Snippets

The response to a mass shooting in a liberal state or city: If only you had gun-friendly laws, a good guy with a gun would have stopped the carnage. There have been mass shootings in Montana and elsewhere where the restrictions on guns are few. Where was that “good guy” with a gun? And the mass shootings continue.

A highly placed source has confidentially informed me why so many ICE agents wear masks. They are concealing that they are aliens. No, not people from a foreign government, but beings from another planet. Apparently, ICE cannot find enough American humans to do the job.

A new friend insisted that I read Showdown at Gucci Culch: Lawmakers, Lobbyists, and the Unlikely Triumph of Tax Reform (1987) by Jeffrey H. Birnbaum & Alan S. Murray. The book chronicles the passage of the 1986 tax reform bill. The book contained more detail than I cared to read, but some details had an up-to-date relevance. For example, the authors point out that at the close of nineteenth century, federal revenue came from tariffs and excise taxes, which operated similarly to sales taxes as an exaction on consumers and placed a heavy burden on low-income Americans. An income tax was considered a fairer way to raise money to fund the government. The Revenue Act of 1913 simultaneously imposed a tax on large incomes and reduced tariff rates. We are now taking the opposite course by reducing taxes on large incomes and increasing tariff rates. The 1986 tax reform was led by President Ronald Reagan, and we are diverging from it. That 1986 package incorporated the largest corporate tax increase in history. Now, of course, we are reducing corporate taxes. We now also ignore what is known and obvious: Our taxes are uneven and unfair in part because some people simply don’t pay them. In 1986, there were estimates that every dollar of increased IRS enforcement led to the collection of ten dollars of previously uncollected tax revenue. We, of course, now reduce enforcement by the IRS.

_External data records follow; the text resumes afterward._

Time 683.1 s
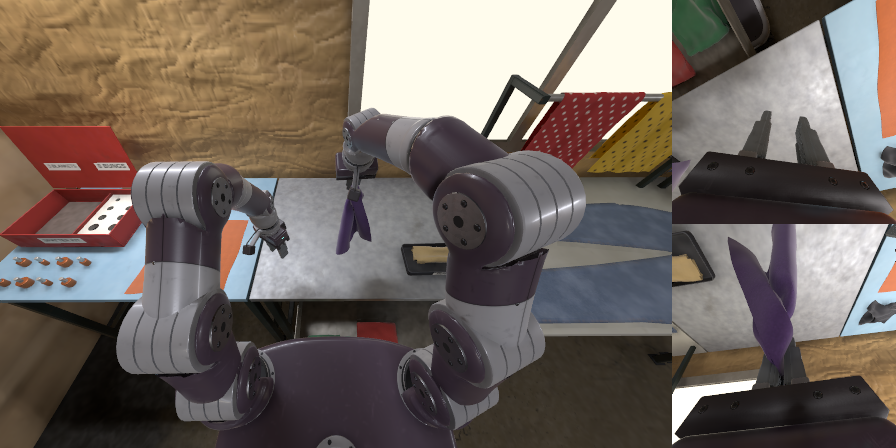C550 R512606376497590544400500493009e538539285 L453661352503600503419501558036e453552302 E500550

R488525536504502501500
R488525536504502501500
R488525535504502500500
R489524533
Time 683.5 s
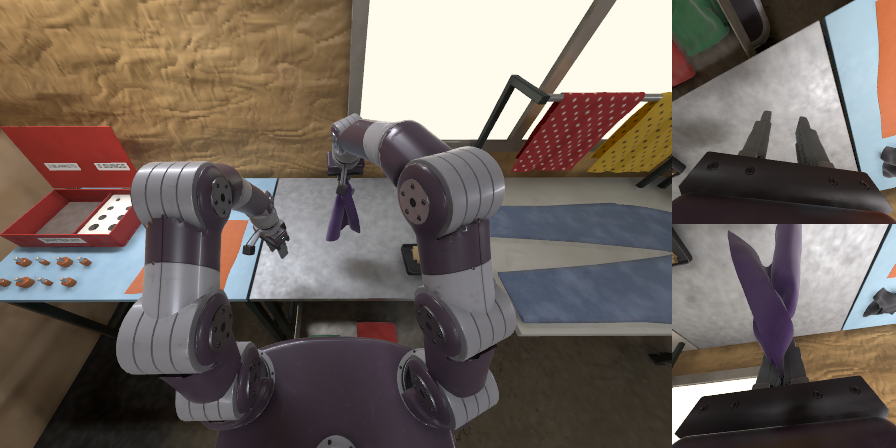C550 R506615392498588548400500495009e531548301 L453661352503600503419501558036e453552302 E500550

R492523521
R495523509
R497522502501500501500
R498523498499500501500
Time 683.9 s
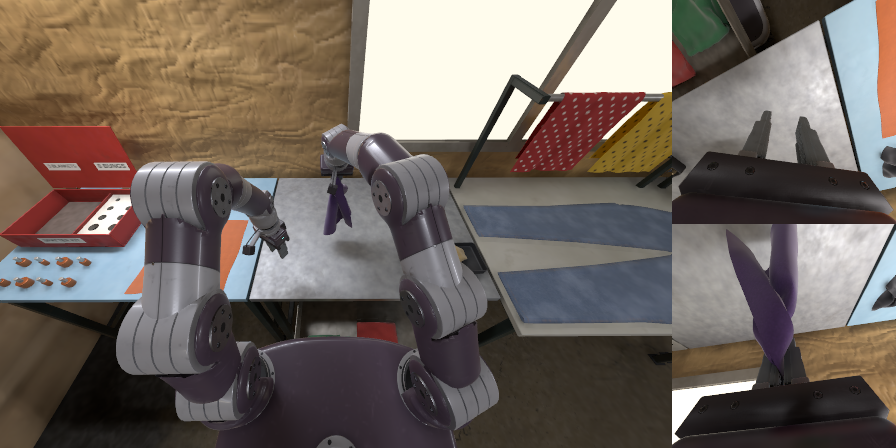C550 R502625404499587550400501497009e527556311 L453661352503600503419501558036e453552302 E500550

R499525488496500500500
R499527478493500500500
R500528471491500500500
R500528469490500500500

As the night wears on, my curiosity increases. What will Dee Dee Gatton be wearing at The National News Desk?

Pesky pronouns. I call the Roomba “he.” The spouse calls the Roomba “she.” What is right? Neither of us thinks of Roomba as an “it.” Surely not “they.”

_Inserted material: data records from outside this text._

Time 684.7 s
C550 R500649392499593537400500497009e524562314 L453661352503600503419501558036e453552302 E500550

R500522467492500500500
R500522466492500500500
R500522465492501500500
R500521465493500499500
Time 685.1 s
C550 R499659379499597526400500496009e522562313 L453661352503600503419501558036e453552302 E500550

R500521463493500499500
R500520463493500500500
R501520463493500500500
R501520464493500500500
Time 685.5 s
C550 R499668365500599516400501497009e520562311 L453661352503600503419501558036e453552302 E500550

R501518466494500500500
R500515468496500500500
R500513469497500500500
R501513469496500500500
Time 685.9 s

I was driving across Manhattan to get to the entrance of the FDR drive at 96th Street. The traffic slowed as I got to the traffic light. I could see a panhandler approaching. Most often I gently shake my head indicating not today, but this was one of those every so often days when I dug for my wallet. The spouse beat me and handed me a bill. The panhandler blessed me, smiled, and asked what I had not expected. “Are you a Yankee or Mets fan?” I replied, “How many Mets fans do you get here.” He did not answer but said that Aaron Judge had just driven through. The panhandler told me that Judge was on his way to Yankee stadium where the team was playing the Astros that night. Just before the traffic started moving again, he said, almost laughing, “He makes a gazillion dollars, and he did not give me a cent.” And then, “Have a good rest of the day.” I turned to the spouse, “I still love New York.”